= John de Ashton (seneschal) =

Ashton arms: Argent, a mullet sable pierced of the field

Sir John de Ashton or Sir John Assheton (died 1428), was an MP and soldier under King Henry IV and King Henry V.

Ashton was the son of Sir John de Ashton and his wife, Joan Radcliffe. He was one of forty-six esquires who were summoned to attend the grand coronation of Henry IV in 1399, in honour of which event they were solemnly admitted to the Order of the Bath.

== Career ==
Ashton served in 1411, 1413 and 1416 as a knight of the shire (MP) for Lancashire.

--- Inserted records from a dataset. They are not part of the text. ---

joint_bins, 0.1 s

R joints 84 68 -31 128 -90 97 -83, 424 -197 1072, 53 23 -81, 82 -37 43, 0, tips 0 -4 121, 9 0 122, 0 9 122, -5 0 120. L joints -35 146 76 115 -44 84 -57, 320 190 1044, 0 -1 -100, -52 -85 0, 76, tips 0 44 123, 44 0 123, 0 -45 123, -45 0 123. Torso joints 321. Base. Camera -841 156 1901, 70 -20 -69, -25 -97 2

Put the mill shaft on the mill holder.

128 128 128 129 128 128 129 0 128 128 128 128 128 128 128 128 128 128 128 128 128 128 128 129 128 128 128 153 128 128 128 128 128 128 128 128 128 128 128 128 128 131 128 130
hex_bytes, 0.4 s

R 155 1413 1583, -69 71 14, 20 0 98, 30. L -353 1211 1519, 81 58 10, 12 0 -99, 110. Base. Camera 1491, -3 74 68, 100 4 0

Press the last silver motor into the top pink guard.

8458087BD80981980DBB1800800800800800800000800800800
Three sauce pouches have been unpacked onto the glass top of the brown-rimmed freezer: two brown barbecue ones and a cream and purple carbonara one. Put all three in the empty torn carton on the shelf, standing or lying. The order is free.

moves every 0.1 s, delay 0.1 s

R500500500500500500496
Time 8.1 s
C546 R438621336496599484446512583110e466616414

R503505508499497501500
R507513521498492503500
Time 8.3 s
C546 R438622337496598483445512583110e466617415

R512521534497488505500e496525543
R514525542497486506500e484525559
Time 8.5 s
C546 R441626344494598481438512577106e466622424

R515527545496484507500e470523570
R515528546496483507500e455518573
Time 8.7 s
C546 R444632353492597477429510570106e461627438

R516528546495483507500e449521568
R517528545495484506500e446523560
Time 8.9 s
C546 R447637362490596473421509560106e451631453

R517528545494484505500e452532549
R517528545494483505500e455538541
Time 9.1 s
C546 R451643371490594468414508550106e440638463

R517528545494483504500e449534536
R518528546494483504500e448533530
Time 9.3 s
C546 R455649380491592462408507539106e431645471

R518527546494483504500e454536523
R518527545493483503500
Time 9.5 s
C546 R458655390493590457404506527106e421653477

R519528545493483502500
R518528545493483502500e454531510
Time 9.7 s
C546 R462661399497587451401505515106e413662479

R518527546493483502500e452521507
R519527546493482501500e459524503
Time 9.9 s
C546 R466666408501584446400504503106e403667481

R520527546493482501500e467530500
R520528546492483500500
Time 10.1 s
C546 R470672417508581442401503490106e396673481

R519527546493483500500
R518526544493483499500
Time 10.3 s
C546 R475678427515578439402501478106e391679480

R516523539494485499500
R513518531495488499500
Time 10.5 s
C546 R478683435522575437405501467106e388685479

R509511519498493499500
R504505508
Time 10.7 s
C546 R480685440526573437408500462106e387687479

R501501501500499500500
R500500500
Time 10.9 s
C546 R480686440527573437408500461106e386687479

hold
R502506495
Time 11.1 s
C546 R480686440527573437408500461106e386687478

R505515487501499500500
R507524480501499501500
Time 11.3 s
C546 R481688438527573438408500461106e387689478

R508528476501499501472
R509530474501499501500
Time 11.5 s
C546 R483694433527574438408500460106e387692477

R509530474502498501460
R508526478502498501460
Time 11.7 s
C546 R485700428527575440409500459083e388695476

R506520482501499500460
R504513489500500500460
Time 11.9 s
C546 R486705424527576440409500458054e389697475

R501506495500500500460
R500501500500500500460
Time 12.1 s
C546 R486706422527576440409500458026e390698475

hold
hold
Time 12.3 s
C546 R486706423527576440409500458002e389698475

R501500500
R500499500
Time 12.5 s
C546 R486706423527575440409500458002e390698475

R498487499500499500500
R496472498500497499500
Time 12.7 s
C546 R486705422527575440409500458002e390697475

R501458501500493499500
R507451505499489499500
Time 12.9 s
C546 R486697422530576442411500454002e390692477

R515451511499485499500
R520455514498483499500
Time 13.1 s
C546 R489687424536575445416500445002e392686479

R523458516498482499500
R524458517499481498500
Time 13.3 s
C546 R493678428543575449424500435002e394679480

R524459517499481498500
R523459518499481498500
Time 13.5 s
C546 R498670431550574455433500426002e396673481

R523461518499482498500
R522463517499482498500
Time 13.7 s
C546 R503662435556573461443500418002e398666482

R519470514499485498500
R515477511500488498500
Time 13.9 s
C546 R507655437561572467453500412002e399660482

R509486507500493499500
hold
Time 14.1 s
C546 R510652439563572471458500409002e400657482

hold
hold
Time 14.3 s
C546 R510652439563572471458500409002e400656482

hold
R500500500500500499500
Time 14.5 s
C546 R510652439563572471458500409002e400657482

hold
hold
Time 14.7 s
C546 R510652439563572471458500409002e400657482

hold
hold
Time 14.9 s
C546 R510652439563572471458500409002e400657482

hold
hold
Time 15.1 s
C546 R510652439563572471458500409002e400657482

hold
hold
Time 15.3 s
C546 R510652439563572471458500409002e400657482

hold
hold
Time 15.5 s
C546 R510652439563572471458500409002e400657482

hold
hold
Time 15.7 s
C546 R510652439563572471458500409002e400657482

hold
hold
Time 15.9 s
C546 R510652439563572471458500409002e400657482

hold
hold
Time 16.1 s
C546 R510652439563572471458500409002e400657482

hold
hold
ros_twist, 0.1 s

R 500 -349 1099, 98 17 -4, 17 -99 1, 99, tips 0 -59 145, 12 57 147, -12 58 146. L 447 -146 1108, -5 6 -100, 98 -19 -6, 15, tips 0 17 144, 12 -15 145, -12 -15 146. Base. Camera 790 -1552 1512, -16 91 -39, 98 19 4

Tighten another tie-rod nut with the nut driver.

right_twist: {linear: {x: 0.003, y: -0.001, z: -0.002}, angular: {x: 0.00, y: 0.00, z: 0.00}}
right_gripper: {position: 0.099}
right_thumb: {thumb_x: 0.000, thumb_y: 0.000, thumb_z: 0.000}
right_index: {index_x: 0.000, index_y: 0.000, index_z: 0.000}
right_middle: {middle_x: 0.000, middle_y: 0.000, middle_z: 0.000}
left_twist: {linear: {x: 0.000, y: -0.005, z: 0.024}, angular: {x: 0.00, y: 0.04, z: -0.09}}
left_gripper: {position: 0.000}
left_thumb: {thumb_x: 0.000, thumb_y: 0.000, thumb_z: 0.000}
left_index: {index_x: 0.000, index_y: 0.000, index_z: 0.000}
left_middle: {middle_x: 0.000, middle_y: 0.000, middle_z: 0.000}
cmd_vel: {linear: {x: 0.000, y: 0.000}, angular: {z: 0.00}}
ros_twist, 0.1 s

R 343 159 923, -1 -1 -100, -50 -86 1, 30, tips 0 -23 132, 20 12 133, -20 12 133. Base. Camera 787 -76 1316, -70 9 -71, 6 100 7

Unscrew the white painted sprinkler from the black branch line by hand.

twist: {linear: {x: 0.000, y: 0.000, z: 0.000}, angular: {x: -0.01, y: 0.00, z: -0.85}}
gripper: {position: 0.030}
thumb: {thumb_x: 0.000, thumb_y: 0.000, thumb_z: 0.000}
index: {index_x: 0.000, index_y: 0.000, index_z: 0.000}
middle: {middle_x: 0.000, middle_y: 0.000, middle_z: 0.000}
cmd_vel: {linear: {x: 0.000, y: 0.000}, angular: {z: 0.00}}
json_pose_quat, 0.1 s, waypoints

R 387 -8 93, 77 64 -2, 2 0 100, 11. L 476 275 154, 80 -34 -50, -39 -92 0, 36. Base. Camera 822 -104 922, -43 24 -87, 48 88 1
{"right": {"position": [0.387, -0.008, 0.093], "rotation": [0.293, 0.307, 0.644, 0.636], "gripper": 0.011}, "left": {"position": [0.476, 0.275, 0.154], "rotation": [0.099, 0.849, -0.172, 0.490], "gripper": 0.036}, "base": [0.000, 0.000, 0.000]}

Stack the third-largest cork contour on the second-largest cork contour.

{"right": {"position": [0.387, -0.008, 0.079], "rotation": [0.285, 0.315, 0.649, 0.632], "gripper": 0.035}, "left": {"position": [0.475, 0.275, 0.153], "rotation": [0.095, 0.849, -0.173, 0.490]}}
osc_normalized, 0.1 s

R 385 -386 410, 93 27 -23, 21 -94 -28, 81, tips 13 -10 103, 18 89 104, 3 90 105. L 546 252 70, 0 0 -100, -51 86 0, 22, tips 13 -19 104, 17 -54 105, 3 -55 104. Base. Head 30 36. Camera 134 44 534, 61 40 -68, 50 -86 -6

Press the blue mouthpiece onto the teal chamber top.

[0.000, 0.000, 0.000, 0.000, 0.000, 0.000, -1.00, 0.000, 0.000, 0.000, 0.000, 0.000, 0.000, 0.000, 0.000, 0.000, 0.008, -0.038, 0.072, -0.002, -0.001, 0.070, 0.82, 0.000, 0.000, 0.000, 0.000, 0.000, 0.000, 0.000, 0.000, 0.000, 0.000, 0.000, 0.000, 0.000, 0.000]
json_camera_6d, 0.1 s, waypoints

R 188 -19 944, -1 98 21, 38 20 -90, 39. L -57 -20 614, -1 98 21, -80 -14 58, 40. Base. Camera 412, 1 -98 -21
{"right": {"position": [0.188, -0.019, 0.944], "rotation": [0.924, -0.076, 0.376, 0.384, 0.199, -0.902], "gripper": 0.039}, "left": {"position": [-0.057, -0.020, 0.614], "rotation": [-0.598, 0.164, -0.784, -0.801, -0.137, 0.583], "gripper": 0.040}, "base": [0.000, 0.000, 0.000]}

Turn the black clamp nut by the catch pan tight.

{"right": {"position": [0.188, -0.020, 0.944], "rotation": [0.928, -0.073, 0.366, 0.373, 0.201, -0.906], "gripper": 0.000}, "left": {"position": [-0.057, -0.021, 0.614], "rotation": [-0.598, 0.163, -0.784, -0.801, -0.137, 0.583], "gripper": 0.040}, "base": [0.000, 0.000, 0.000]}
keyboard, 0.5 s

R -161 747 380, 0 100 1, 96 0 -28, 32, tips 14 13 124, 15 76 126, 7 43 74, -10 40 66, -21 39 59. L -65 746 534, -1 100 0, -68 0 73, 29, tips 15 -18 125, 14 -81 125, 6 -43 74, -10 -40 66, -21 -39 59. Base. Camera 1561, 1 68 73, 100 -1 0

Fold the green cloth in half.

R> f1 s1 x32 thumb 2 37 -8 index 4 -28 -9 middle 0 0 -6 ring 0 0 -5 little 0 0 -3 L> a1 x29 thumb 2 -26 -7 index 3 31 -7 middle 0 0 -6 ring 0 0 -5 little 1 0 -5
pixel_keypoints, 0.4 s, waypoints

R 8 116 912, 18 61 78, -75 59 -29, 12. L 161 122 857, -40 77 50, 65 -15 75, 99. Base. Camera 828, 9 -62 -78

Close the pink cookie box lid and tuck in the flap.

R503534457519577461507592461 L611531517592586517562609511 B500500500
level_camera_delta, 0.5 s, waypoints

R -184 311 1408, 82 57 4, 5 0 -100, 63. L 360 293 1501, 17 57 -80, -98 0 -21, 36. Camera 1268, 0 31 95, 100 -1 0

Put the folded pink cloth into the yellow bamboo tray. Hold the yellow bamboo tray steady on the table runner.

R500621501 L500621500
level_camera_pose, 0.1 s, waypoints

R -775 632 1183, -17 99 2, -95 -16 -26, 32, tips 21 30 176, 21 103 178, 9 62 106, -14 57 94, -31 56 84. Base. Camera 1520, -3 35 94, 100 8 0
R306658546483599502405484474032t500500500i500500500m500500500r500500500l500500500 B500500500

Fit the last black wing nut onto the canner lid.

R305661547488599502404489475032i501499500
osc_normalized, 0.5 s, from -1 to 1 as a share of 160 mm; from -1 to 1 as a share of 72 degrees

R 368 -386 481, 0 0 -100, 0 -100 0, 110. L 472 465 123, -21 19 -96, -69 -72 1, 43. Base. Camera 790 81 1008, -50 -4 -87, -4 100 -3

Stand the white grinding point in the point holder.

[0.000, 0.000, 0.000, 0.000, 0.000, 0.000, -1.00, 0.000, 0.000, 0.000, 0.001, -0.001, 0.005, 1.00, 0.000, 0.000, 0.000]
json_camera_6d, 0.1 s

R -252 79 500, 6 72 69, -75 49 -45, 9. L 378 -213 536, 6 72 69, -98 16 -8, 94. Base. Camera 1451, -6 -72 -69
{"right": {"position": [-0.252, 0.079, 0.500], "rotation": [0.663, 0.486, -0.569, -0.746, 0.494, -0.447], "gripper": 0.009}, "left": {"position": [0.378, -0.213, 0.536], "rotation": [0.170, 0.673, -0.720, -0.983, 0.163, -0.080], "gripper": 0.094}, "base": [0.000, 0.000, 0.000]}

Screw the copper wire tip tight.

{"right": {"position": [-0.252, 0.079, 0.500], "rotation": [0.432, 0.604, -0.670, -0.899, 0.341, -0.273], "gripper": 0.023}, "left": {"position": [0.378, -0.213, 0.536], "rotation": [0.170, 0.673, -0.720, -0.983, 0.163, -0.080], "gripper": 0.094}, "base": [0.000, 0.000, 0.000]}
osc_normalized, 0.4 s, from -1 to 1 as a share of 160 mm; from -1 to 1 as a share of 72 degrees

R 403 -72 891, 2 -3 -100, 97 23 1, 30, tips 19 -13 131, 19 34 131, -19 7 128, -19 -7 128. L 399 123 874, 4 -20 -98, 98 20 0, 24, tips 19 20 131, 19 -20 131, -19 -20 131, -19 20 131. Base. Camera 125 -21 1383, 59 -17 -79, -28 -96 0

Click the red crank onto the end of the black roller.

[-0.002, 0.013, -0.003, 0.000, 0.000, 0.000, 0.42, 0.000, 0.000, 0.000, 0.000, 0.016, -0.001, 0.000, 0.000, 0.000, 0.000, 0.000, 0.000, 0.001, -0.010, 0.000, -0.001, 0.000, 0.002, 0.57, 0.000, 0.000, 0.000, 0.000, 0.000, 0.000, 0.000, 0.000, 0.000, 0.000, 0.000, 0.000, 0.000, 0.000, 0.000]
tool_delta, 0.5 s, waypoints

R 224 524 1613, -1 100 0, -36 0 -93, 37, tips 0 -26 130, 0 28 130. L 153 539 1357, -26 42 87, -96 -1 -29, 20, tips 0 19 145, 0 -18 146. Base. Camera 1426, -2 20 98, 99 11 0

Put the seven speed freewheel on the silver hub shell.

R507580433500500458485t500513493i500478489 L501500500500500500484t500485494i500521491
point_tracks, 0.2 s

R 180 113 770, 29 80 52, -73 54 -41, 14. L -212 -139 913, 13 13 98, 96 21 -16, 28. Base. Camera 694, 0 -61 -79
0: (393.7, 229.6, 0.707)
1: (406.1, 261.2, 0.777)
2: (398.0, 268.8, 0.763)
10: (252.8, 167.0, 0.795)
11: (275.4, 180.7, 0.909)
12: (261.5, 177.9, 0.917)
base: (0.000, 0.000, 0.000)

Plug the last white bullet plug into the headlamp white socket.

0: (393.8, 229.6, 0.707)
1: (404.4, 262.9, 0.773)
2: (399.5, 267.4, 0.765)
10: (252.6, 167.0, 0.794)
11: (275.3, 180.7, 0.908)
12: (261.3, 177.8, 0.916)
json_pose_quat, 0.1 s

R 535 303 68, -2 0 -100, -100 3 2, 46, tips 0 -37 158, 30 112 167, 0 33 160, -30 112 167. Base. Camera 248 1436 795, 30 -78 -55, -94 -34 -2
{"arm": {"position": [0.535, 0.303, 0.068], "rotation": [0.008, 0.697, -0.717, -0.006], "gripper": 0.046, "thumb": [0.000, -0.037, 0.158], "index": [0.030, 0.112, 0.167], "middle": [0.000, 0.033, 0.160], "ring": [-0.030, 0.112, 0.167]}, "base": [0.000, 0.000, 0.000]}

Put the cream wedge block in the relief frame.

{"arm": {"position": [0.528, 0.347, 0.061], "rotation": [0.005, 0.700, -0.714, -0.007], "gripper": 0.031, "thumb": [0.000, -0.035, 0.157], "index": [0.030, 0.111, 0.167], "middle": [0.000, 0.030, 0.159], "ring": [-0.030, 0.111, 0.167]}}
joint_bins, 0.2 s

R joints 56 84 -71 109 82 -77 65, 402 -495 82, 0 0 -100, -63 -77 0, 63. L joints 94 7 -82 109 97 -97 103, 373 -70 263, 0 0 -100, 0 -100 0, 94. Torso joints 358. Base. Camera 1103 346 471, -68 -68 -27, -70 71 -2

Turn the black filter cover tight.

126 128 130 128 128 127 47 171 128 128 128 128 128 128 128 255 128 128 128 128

In 1416 he was with Thomas of Lancaster, 1st Duke of Clarence at the taking of Bayeux, and was entrusted by the king with the office of seneschal of the city. There is in the 'Fœdera' a document sent to him by Henry IV from Falaise, commanding him to give special protection to the inhabitants of the religious houses. He was also captain of Coutances and Carentan and bailiff of Cotentin.

== Death and legacy ==
Sir John died in 1428. He was twice married (firstly to Isabel, heiress of Sir Richard Kirkby) and left many children, of whom the most distinguished were Sir Thomas de Ashton, the alchemist, and Sir Roger de Ashton, of Middleton.